PKS membuka pintu ke banyak pihak selain Prabowo. Ada Gatot Nurmantyo yang digadang-gadang oleh PKS untuk maju Pilpres. Selain itu PKS juga mencoba menggandeng Agus Yudhoyono untuk dipasangkan dengan Capresnya. Mardani Ali Sera, Ketua DPP PKS bahkan mengatakan bahwa “Demokrat tidak ingin Prabowo maju dalam Pilpres 2019”.
Jelas ini membuat Prabowo kesal bukan kepalang. Gerindra masih berpegang pada “koalisi permanen” yang pernah digalang dengan PKS. Tapi kok lama-lama PKS ngelunjak? Bukannya komitmen mengusung Prabowo, malah sibuk lirik sana lirik sini, bahkan ada niat untuk bikin poros ketiga segala mau meninggalkan Prabowo.
Jelaslah..
Jika PKS akhirnya bergabung dengan Demokrat, maka Prabowo bisa dipastikan tidak bisa maju karena kurangnya koalisi. Dan PKS akan menjadi King Maker yang menentukan siapa koalisi dengan siapa, dan mereka akan dengan mudah menentukan siapa Capres siapa Cawapres, minus Prabowo tentunya.

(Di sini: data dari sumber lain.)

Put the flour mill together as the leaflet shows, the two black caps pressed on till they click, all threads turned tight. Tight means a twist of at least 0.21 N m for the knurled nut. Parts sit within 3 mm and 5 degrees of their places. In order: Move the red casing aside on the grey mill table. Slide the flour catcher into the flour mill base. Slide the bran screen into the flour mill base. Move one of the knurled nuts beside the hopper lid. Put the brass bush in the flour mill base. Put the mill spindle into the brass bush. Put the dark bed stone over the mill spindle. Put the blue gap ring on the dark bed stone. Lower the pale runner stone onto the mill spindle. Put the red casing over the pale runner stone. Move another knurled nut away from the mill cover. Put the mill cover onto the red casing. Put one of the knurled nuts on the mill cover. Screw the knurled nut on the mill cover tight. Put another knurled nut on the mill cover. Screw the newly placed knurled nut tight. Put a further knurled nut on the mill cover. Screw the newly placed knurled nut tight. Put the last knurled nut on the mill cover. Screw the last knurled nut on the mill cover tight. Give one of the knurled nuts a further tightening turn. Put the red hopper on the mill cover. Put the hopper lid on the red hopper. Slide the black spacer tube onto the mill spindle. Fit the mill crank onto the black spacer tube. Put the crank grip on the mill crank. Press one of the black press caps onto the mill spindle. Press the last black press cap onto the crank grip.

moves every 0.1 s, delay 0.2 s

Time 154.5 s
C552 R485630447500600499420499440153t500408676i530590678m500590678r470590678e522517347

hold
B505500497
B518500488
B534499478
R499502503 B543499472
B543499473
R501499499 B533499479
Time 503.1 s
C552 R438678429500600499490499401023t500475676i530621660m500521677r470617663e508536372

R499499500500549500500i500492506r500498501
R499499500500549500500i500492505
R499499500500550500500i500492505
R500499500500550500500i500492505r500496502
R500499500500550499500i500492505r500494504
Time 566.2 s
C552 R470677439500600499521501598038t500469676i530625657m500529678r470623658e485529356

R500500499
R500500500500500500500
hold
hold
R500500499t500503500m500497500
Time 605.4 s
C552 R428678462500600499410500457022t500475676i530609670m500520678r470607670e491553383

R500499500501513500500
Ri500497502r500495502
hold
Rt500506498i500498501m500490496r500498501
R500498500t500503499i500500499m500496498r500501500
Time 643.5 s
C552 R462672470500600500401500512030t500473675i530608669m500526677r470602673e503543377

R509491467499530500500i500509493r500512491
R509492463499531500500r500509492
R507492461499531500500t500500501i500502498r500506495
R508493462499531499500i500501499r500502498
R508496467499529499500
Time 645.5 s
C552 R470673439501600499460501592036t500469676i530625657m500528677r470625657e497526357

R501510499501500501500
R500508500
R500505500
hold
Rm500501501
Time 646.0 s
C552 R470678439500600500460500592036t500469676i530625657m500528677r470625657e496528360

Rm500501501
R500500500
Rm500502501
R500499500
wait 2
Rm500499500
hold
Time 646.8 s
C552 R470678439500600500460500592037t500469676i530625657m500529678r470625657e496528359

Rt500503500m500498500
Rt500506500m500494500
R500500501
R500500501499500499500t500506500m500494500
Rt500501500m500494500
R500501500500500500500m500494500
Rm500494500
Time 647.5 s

Yang tidak diperhitungkan oleh PKS adalah Prabowo juga ahli strategi. PKS boleh saja ahli dalam persapian, tetapi masalah kuda, Prabowo ahlinya. Dan buat Prabowo ini sama saja dengan bagaimana mengendalikan kuda liar supaya tunduk kepadanya..
Merapatlah Prabowo kepada Demokrat. Hal yang sama sekali tidak diduga oleh PKS dilakukan Prabowo, di hari-hari terakhir menuju penetapan Capres Agustus nanti. PKS yang awalnya begitu pede bahwa Demokrat hanya mau berkomunikasi dengan mereka, kaget melihat bahwa ternyata Demokrat membuka pintu bagi Prabowo.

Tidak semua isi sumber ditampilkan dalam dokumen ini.